Definition:Array
Definition
An array is an arrangement (usually rectangular) of objects of the same type (usually numbers) such that the relations between the entries borne by their relative positions in that arrangement have a particular significance.
Dimensions of Array
Let $\sqbrk a_{m n}$ be an $m \times n$ array.
Then the parameters $m$ and $n$ are known as the dimensions of the array.
The array is not limited to $1$ or $2$ dimensions, but may conceptually have as many dimensions as may be needed.
It will, however, be noted that the visualizaton and depiction of an array of more than $2$ dimensions can offer challenges.
Element of Array
Let $\mathbf A$ be an array.
The individual $n \times n$ symbols that go to form $\mathbf L$ are known as the elements of $\mathbf L$.
The element at row $i$ and column $j$ is called element $\tuple {i, j}$ of $\mathbf A$, and can be written $a_{i j}$, or $a_{i, j}$ if $i$ and $j$ are of more than one character.
If the indices are still more complicated coefficients and further clarity is required, then the form $\map a {i, j}$ can be used.
Note that the first subscript determines the row, and the second the column, of the array where the element is positioned.
Row of Array
Let $\mathbf A$ be an array.
The rows of $\mathbf A$ are the lines of elements reading across the page.
Column of Array
Let $\mathbf A$ be an array.
The columns of $\mathbf A$ are the lines of elements reading down the page.
Diagonal of Array
Let $\mathbf A = \sqbrk a_{m n}$ be an array.

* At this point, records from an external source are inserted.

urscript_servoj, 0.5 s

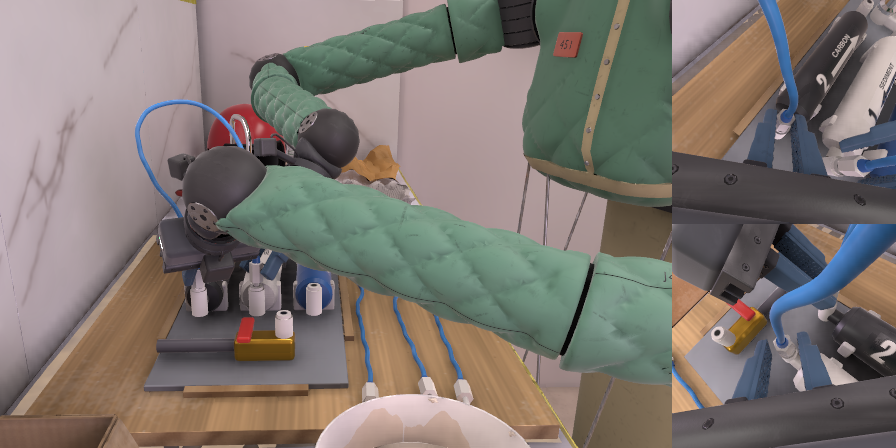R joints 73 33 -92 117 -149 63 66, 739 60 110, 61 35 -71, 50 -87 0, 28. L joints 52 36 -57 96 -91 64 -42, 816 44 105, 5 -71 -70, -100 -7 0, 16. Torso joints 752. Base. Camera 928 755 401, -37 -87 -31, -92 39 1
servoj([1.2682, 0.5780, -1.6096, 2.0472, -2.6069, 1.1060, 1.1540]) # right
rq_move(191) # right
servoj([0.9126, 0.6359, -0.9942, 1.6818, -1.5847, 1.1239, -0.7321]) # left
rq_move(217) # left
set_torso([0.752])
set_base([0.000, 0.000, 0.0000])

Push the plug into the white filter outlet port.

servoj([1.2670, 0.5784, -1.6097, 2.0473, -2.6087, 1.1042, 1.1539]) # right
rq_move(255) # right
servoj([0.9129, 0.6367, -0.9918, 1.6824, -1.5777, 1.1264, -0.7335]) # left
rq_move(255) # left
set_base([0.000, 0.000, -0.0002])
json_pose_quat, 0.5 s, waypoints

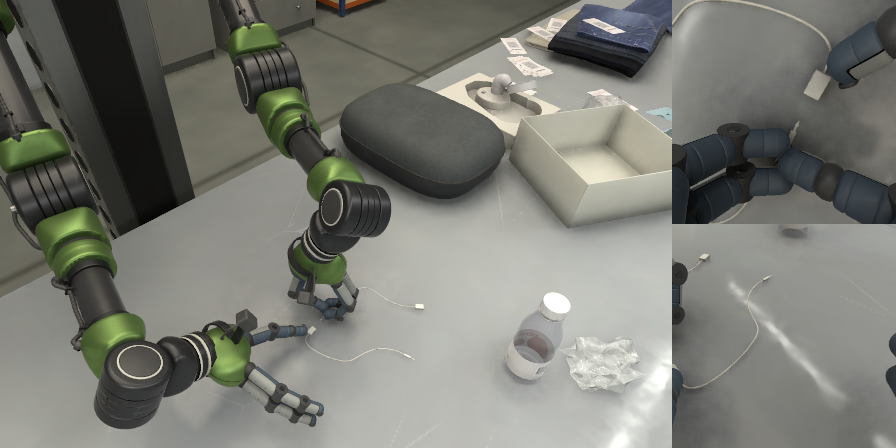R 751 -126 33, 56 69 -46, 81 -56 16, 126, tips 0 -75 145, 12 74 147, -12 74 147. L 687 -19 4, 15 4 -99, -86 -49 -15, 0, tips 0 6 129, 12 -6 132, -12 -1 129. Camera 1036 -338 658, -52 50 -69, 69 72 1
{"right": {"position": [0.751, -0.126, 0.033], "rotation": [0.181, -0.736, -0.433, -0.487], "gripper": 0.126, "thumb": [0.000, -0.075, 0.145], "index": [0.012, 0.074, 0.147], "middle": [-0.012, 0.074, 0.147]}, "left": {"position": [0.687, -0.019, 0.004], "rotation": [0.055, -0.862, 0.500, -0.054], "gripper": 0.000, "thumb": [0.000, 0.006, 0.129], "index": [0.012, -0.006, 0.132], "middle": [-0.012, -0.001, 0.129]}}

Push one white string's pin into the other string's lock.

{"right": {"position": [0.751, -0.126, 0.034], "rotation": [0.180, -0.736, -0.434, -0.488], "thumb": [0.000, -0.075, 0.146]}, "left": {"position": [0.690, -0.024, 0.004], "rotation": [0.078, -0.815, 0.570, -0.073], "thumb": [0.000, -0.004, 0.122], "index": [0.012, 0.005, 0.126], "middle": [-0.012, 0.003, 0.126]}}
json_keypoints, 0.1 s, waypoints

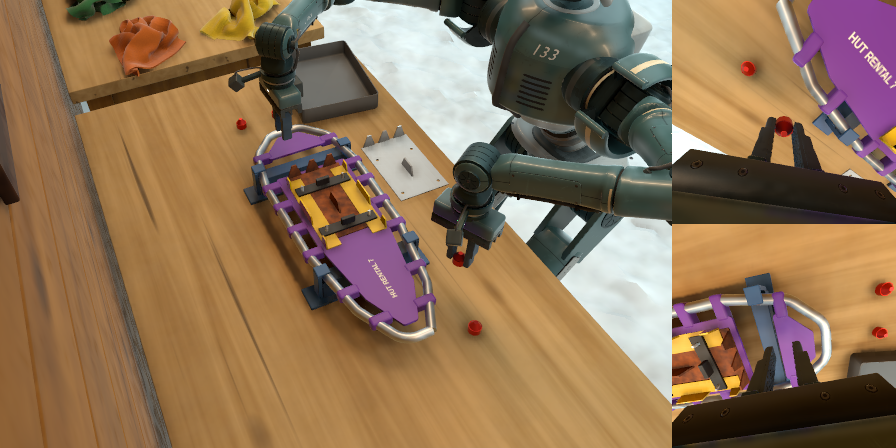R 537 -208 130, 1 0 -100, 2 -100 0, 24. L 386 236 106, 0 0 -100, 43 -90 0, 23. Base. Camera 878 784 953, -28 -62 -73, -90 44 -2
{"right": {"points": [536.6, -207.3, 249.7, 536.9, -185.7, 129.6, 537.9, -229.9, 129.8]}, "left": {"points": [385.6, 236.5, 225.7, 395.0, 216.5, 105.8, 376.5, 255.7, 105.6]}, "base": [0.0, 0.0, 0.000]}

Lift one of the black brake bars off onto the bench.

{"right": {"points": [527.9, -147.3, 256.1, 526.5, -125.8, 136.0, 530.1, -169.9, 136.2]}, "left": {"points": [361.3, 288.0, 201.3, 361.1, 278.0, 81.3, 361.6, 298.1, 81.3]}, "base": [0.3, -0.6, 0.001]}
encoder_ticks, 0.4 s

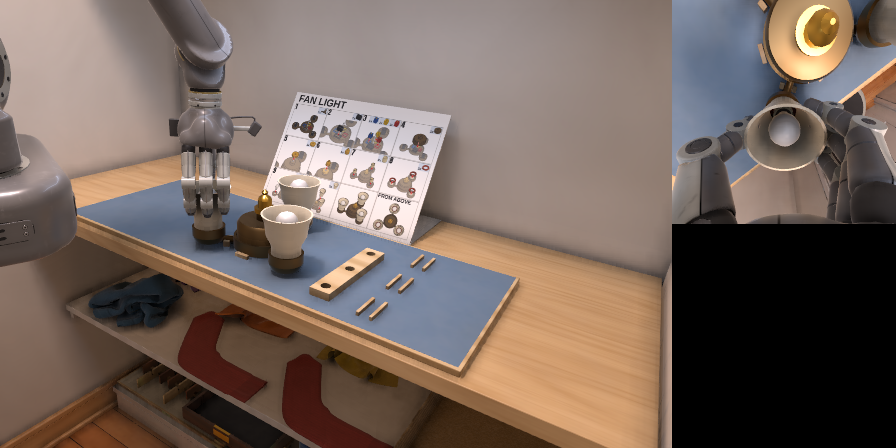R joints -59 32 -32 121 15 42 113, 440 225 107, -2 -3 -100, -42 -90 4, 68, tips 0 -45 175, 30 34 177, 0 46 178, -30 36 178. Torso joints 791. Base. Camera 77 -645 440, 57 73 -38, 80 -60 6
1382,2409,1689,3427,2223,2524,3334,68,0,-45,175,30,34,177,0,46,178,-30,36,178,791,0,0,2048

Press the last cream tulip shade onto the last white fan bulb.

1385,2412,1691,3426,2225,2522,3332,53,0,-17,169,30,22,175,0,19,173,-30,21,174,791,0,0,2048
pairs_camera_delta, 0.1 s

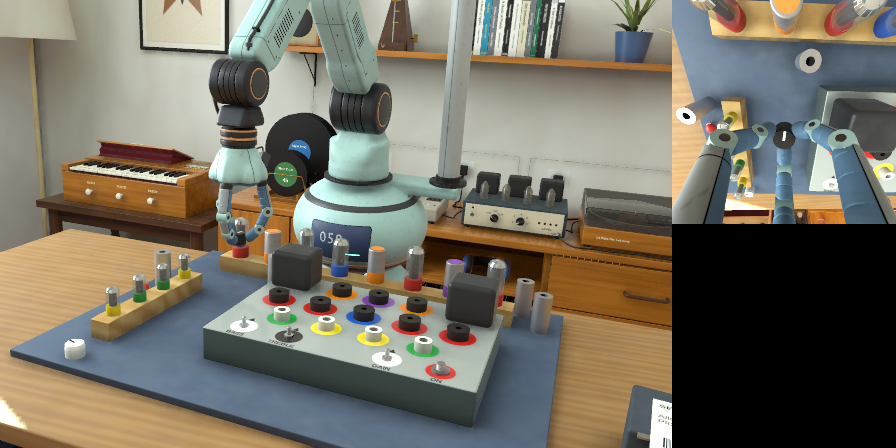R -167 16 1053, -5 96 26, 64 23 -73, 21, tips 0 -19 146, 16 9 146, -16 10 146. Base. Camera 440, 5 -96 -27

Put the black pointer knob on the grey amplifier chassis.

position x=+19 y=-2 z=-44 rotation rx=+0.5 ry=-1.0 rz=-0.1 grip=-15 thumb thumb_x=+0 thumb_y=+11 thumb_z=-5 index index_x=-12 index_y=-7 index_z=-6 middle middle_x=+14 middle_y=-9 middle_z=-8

The diagonals are the lines of elements of $\mathbf A$ running from:
- $(1): \quad$ the element in the first row and first column running downwards and to the right
- $(2): \quad$ the element in the first row and last column running downwards and to the left
- $(3): \quad$ the element in the last row and first column running upwards and to the right
- $(4): \quad$ the element in the last row and last column running upwards and to the left
If $m = n$, that is, if $\mathbf A$ is a square array, then $(1)$ and $(4)$ coincide, and $(2)$ and $(3)$ also coincide.
Square Array
An array whose dimensions are equal is called a square array.
That is, a square array is an array which has the same number of rows as it has columns.
A square array $\sqbrk a_{n n}$ is usually denoted $\sqbrk a_n$.
Also known as
In the world of computer science, an array is often referred to as a subscripted variable.
Examples
Vector
A vector is an example of an array with $1$ dimension:
- $\begin {pmatrix} a_1 \\ a_2 \\ \vdots \\ a_n \end {pmatrix}$
Matrix
A matrix is an example of an array with $2$ dimension:
- $\begin {pmatrix} a_{1 1} & a_{1 2} & \cdots & a_{1 n} \\ a_{2 1} & a_{2 2} & \cdots & a_{2 n} \\ \vdots & \vdots & \ddots & \vdots \\ a_{m 1} & a_{m 2} & \cdots & a_{m n} \end {pmatrix}$
Arbitrary Example
An example of a rectangular array:
- $\begin {bmatrix} \alpha_{1 1} & \alpha_{1 2} & \cdots & \alpha_{1 n} \\ \alpha_{2 1} & \alpha_{2 2} & \cdots & \alpha_{2 n} \\ \vdots & \vdots & \ddots & \vdots \\ \alpha_{m 1} & \alpha_{m 2} & \cdots & \alpha_{m n} \end {bmatrix}$
Also see
- Definition:Matrix
- Definition:Pascal's Triangle
- Definition:Stirling's Triangles
- Definition:Cayley Table
- Definition:Latin Square
- Definition:Truth Table
- Definition:Magic Square
- Results about arrays can be found here.
Sources
- 1965: Seth Warner: Modern Algebra ... (previous) ... (next): Chapter $\text {V}$: Vector Spaces: $\S 29$. Matrices
- 1998: David Nelson: The Penguin Dictionary of Mathematics (2nd ed.) ... (previous) ... (next): array: 1.
- 2008: David Nelson: The Penguin Dictionary of Mathematics (4th ed.) ... (previous) ... (next): array: 1.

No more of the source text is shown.